Another positive lesson from the damsel in distress is not that the female must rely upon the male hero, but that she can rely upon him to be there in her time of need. Perhaps another interpretation of Prince Philip defeating Maleficent is not that Aurora is useless, but that she has someone in whom she can trust to fight for her when she is helpless to do so for herself. Snow White's prince shows us the power and importance of love, without which life is pretty empty. Prince Eric's defeat of Ursula and his acceptance of Ariel help her make a very important adult decision--breaking some of the ties of childhood family in order to venture out and start her own. Let's be honest, Cinderella was getting nowhere with her steps regardless of her kindness toward them. She was in a battered relationship and her prince showed her that there could be a better life for her, that she didn't have to take the abuse. Peter Pan is responsible for his Lost Boys and the Darling children. His need to rescue them (and even Tiger Lilly) at the risk of his own safety is an illustration of the importance of a leader setting aside his (or her) own personal desires in order to do what is needed for those under his care. Nala saw Simba as additional aid because she and the other lionesses were beyond their abilities to oust Scar and his hyenas. Simba wasn't simply the "male" hero, he brought a different viewpoint to the dilemma faced by the pride. Like Peter Pan, Kida was the leader for her people. She was captured in her effort to spare her people from the threat they faced. Milo used his various skills and social network to save Kida in turn. A leader also has to know when to bring in an outside source of aid when the internal sources are insufficient for the problems at hand. Finally, the many times Minnie is captured, she calls to Mickey because she knows that she can count on him. His enemies, her captors, are always bigger and stronger than he is, yet Minnie has complete confidence in Mickey's abilities to help her when she needs him the most. I'm willing to bet many women wish they could say the same for their significant other; unfortunately, I couldn't say that about my ex-husband even when we were married and it always left me feeling more vulnerable, bitter, and helpless.

Maybe the idea of the damsel in distress is a lesson for our sons to teach them that it is part of their responsibility as a good life partner to defend the women in his life, to stand up for them and aid them when they might be too weak (or too proud) to call for help. Perhaps it's also a lesson for girls to learn to trust that others will be there for them when they need it.

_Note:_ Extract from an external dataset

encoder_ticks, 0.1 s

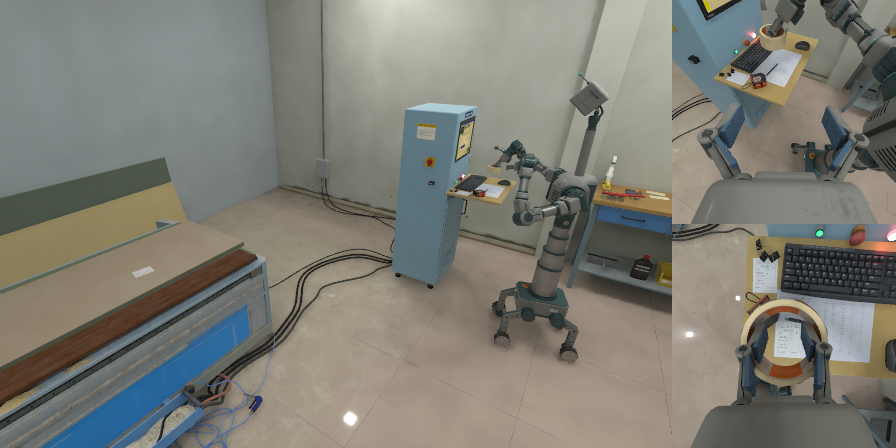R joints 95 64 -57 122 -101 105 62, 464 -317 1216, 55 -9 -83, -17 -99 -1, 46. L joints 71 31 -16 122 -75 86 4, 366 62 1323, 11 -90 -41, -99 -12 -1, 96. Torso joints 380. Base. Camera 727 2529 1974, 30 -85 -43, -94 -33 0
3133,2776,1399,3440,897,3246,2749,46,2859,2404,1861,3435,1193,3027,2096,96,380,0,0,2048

Living life alone, with the idea that you have to be so strong that no one needs to rescue you from anything, ever, is extremely burdensome. Human beings are social creatures. We rely upon a community, even a loosely defined network of others, in order to navigate life's waters. When we build up such an impenetrable strong-hold around ourselves that it shuts out everyone else, we encounter devastating loneliness and depression that can leave us even more vulnerable that the most debilitating physical deterrent. Yes, it's good to teach our girls to be strong and independent and to teach our sons to be respectful of the females. However, it's also good to let the girls know that they have someone they can count on when things are so overwhelming. It's also good to teach our sons to be solid, supportive, dependable, reliable heroes when the situation calls for it. In the same token, it's okay to round that out by teaching our girls to be reliable rescuers and our boys to call for help when they need rescuing.